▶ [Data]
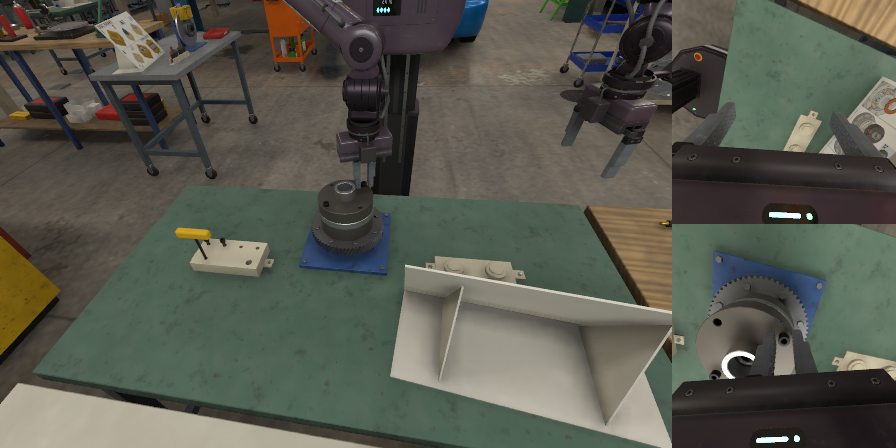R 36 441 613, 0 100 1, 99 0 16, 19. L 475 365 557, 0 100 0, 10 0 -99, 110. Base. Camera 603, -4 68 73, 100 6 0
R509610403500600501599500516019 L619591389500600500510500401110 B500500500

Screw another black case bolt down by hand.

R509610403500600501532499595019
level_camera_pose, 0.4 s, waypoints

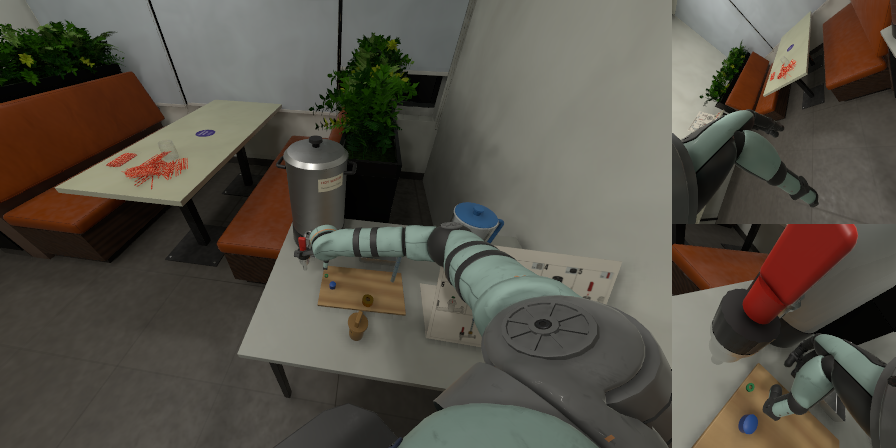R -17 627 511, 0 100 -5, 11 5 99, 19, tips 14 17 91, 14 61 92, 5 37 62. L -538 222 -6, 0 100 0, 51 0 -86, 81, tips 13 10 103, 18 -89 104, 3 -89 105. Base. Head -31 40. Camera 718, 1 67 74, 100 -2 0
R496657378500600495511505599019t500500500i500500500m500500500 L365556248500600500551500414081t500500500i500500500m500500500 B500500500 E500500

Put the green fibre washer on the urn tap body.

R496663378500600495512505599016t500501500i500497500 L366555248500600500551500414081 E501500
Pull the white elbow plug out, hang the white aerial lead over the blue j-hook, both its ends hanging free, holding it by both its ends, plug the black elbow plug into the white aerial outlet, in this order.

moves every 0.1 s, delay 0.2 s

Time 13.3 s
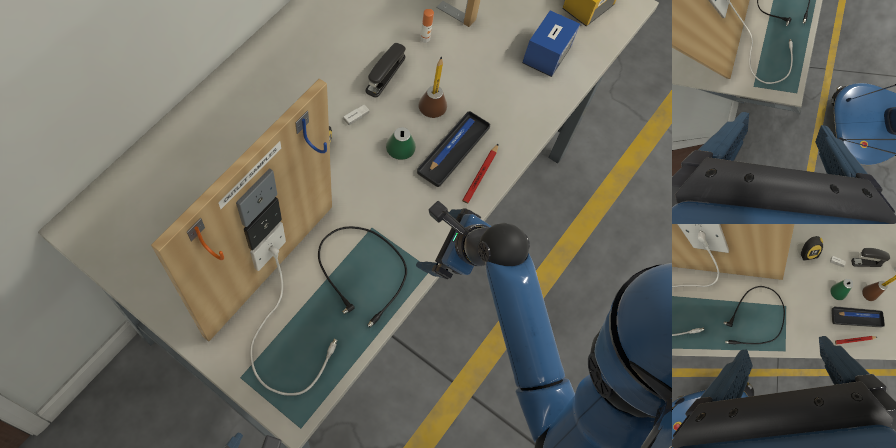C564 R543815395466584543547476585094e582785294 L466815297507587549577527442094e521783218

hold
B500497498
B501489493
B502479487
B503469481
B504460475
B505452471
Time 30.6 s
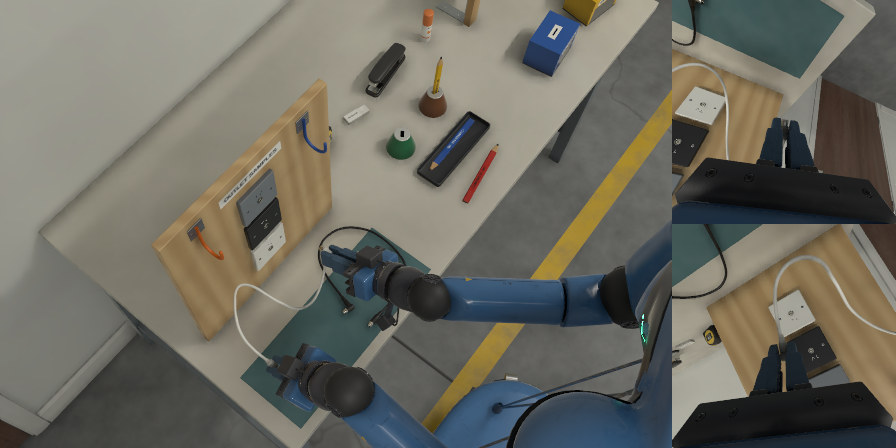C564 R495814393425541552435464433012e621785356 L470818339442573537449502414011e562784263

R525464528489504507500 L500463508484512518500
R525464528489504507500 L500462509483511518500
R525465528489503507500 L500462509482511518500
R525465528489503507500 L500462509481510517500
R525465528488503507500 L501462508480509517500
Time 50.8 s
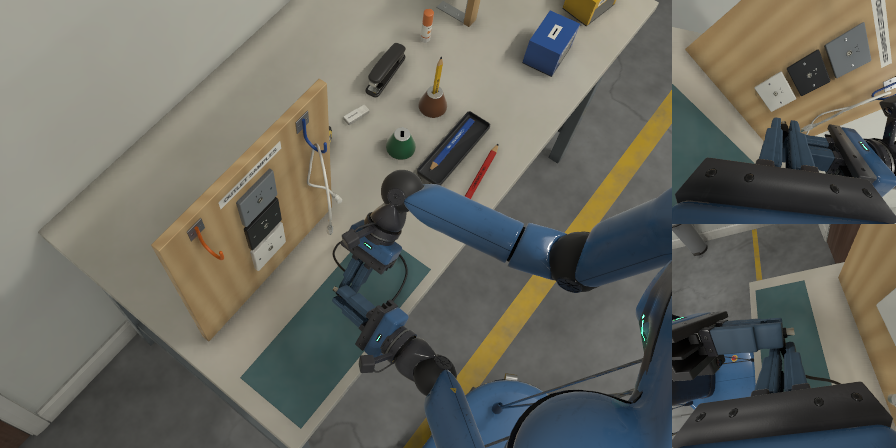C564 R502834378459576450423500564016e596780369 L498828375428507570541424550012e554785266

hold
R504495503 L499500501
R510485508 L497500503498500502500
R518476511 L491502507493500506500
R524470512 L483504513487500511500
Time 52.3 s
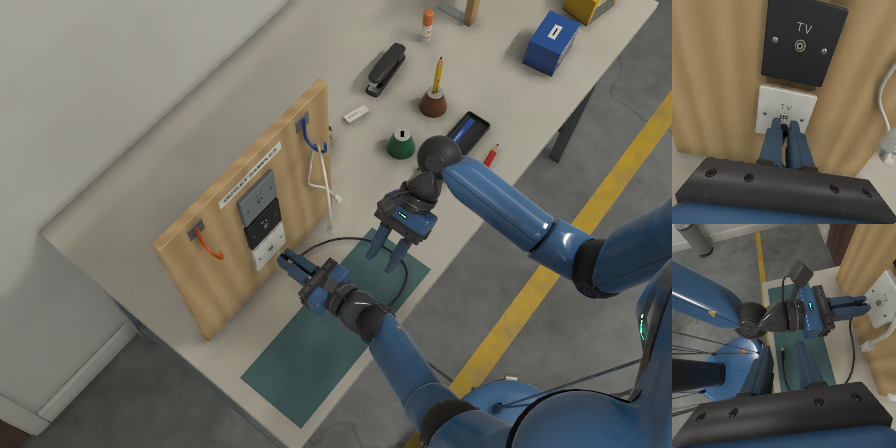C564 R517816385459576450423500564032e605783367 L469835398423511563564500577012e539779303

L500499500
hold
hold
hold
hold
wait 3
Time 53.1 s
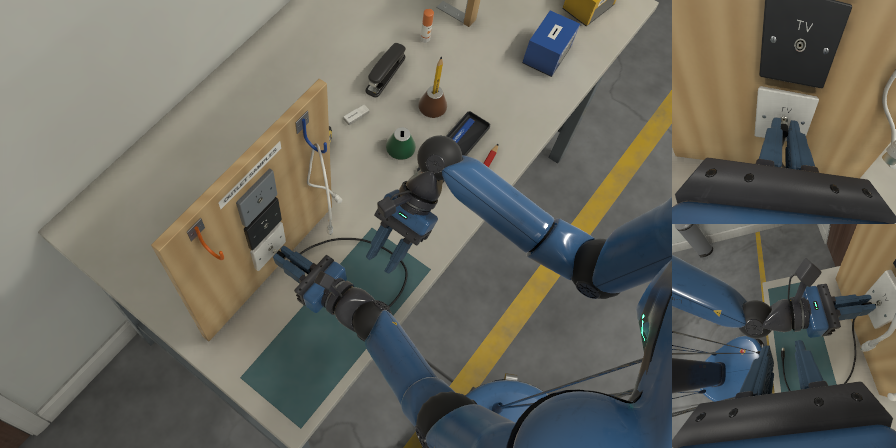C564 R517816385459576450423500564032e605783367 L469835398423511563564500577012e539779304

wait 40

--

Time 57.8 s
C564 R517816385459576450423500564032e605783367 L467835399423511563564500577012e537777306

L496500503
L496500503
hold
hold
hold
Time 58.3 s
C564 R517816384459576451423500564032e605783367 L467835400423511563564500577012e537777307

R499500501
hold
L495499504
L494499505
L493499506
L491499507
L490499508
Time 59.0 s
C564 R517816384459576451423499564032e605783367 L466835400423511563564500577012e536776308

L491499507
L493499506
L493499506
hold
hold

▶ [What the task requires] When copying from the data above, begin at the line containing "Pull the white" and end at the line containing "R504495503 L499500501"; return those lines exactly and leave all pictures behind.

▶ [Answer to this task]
Pull the white elbow plug out, hang the white aerial lead over the blue j-hook, both its ends hanging free, holding it by both its ends, plug the black elbow plug into the white aerial outlet, in this order.

moves every 0.1 s, delay 0.2 s

Time 13.3 s
C564 R543815395466584543547476585094e582785294 L466815297507587549577527442094e521783218

hold
B500497498
B501489493
B502479487
B503469481
B504460475
B505452471
Time 30.6 s
C564 R495814393425541552435464433012e621785356 L470818339442573537449502414011e562784263

R525464528489504507500 L500463508484512518500
R525464528489504507500 L500462509483511518500
R525465528489503507500 L500462509482511518500
R525465528489503507500 L500462509481510517500
R525465528488503507500 L501462508480509517500
Time 50.8 s
C564 R502834378459576450423500564016e596780369 L498828375428507570541424550012e554785266

hold
R504495503 L499500501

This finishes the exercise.